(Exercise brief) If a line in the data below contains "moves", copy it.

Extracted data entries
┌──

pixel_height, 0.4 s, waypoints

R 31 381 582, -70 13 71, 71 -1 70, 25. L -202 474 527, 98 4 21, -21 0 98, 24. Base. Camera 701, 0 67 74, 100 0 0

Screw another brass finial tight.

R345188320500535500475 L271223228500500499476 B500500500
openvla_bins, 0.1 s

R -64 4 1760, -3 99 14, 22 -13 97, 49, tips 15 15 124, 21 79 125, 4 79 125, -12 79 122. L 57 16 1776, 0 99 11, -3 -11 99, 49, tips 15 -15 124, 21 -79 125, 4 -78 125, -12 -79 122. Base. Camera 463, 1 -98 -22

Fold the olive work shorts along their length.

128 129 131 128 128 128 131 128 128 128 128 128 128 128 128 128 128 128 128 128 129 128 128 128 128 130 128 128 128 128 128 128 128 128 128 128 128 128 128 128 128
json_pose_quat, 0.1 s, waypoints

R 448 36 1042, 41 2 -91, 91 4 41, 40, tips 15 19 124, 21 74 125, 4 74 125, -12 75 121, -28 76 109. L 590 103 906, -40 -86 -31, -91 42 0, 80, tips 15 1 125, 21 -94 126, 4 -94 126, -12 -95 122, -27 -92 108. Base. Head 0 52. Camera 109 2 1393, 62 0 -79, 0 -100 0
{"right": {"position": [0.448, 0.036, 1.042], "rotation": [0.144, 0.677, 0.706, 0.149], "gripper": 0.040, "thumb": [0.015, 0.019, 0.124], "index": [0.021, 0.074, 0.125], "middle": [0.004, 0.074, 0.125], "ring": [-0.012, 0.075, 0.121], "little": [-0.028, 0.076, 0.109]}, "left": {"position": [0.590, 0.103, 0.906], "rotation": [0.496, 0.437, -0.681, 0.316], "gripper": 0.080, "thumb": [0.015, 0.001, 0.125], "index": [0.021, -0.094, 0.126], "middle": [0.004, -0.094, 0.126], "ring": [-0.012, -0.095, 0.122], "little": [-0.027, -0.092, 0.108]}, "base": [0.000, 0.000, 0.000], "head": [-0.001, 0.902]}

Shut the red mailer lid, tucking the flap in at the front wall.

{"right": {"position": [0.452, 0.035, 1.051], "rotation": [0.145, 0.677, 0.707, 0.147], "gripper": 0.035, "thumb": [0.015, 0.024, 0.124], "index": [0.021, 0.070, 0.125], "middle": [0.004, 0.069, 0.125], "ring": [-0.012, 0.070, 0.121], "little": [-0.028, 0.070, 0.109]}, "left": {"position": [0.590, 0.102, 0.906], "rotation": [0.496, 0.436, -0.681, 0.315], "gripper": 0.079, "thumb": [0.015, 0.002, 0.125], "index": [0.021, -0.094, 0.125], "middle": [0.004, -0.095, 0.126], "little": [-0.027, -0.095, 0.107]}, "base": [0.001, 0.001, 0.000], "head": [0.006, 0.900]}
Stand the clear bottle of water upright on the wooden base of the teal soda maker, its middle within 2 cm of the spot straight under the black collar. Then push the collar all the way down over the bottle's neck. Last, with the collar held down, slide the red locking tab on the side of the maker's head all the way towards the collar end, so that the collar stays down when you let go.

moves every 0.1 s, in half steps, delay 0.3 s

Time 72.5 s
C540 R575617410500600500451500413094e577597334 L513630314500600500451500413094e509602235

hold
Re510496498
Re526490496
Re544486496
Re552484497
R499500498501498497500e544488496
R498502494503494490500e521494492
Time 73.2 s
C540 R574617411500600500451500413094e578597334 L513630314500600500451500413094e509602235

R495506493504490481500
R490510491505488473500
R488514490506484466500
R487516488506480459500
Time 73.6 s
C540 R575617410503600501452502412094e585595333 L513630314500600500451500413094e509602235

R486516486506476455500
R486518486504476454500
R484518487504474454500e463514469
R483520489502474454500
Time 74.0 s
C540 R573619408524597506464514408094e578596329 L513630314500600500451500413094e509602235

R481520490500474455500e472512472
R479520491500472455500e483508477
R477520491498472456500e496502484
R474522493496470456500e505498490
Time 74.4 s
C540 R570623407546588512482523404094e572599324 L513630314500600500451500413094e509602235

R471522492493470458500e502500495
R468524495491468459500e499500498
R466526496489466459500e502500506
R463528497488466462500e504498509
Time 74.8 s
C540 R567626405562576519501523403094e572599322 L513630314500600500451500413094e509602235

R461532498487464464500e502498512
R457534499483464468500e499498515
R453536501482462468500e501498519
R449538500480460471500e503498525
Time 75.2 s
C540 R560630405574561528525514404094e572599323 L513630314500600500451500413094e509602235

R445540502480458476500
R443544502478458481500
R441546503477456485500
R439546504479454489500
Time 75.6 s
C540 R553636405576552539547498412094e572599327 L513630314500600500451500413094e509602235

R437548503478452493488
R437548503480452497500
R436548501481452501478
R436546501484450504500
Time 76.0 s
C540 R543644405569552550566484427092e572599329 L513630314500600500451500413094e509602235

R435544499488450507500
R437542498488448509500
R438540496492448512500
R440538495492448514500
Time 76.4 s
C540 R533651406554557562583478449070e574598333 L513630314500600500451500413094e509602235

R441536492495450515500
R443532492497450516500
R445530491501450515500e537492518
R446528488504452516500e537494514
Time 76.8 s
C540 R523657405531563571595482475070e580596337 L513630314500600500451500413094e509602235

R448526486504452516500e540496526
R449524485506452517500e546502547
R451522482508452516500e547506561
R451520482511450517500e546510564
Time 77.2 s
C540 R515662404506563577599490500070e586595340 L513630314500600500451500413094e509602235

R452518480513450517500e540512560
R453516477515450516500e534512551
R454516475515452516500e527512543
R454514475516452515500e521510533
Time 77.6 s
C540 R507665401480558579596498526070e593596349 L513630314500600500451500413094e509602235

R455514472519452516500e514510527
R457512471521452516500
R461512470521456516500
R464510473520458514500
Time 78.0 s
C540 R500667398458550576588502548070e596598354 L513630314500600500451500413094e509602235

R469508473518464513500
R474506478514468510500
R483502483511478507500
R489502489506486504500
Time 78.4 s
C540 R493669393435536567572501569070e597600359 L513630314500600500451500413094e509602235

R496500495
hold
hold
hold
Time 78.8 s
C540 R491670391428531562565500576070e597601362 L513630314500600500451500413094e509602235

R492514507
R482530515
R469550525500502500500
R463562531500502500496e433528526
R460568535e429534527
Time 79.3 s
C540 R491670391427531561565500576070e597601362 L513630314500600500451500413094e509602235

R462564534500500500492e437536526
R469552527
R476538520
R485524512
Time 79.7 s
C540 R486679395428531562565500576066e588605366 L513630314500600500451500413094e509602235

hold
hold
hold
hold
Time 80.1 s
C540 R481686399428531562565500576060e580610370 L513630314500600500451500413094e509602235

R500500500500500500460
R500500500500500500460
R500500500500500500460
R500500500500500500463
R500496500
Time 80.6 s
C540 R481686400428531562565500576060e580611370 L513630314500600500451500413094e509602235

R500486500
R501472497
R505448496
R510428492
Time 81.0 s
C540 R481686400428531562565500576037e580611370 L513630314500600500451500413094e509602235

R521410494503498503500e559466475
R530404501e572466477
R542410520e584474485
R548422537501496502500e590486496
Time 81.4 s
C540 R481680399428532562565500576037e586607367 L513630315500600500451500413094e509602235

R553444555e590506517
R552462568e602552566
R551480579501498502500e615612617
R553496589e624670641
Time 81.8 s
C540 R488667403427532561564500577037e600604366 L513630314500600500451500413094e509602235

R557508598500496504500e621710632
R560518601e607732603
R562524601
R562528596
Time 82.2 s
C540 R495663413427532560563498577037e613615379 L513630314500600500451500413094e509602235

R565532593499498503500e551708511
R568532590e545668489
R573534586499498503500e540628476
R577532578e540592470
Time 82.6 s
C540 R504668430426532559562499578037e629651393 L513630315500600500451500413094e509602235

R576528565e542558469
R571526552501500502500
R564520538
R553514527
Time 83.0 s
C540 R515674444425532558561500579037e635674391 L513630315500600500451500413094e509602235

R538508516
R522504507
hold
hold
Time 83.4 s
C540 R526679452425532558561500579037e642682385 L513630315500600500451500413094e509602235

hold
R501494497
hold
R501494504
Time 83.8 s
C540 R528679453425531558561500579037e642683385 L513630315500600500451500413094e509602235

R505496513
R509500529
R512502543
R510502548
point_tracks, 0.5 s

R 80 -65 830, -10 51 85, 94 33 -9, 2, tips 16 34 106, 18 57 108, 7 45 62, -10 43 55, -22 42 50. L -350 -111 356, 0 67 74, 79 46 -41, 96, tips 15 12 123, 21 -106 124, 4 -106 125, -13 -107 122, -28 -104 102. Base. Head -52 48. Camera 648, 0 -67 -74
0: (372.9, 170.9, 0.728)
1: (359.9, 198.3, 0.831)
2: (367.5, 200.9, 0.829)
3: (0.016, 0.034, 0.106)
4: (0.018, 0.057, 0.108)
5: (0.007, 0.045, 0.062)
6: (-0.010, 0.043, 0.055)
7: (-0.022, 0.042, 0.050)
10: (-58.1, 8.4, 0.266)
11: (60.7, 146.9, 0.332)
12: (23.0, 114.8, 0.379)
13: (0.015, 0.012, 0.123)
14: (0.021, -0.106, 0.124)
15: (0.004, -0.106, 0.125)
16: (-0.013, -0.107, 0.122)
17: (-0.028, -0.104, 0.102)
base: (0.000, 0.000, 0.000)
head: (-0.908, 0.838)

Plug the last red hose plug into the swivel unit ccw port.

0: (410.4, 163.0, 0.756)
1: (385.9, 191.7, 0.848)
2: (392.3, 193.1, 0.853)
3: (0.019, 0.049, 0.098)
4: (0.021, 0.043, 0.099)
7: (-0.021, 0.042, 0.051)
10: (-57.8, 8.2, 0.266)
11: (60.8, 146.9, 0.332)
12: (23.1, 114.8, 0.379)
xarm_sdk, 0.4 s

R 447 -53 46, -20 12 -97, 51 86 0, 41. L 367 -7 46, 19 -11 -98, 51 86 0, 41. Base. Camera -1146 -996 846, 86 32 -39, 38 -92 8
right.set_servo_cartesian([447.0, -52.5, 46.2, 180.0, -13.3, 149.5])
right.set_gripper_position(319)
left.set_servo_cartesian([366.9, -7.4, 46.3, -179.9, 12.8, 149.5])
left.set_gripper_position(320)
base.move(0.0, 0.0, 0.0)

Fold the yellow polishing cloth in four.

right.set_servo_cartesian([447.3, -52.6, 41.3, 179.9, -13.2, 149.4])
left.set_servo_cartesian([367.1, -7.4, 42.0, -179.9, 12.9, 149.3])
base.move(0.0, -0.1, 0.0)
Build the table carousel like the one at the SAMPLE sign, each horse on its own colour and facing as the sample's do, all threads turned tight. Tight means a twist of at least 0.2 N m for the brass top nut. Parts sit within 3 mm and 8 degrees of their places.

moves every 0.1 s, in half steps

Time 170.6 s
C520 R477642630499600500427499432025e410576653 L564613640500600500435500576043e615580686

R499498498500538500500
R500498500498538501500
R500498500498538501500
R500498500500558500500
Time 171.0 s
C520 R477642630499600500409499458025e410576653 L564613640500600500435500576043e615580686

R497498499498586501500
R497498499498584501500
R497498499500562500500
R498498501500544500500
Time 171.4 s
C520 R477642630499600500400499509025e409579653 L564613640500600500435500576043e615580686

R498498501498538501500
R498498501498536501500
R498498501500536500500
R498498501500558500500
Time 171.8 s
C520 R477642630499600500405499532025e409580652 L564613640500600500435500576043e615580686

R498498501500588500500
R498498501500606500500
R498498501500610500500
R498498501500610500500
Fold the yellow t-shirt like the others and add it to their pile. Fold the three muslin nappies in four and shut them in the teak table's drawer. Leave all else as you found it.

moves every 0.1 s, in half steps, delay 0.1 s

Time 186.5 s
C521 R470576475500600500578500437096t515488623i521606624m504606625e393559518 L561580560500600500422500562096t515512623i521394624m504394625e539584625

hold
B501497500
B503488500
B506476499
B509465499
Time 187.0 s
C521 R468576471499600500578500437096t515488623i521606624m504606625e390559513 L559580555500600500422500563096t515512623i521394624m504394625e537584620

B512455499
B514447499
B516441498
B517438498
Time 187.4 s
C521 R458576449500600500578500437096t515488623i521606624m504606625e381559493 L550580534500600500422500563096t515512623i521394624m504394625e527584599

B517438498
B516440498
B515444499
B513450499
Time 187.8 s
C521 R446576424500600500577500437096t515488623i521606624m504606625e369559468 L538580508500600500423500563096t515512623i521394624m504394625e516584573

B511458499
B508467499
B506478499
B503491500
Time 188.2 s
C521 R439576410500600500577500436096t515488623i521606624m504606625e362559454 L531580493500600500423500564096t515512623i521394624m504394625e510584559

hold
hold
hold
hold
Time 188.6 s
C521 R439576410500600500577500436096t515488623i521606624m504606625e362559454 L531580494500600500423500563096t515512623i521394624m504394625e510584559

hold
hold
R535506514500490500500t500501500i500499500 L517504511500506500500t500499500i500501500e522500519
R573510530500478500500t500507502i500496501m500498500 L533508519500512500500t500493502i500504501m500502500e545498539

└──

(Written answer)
moves every 0.1 s, in half steps, delay 0.3 s
moves every 0.1 s, in half steps
moves every 0.1 s, in half steps, delay 0.1 s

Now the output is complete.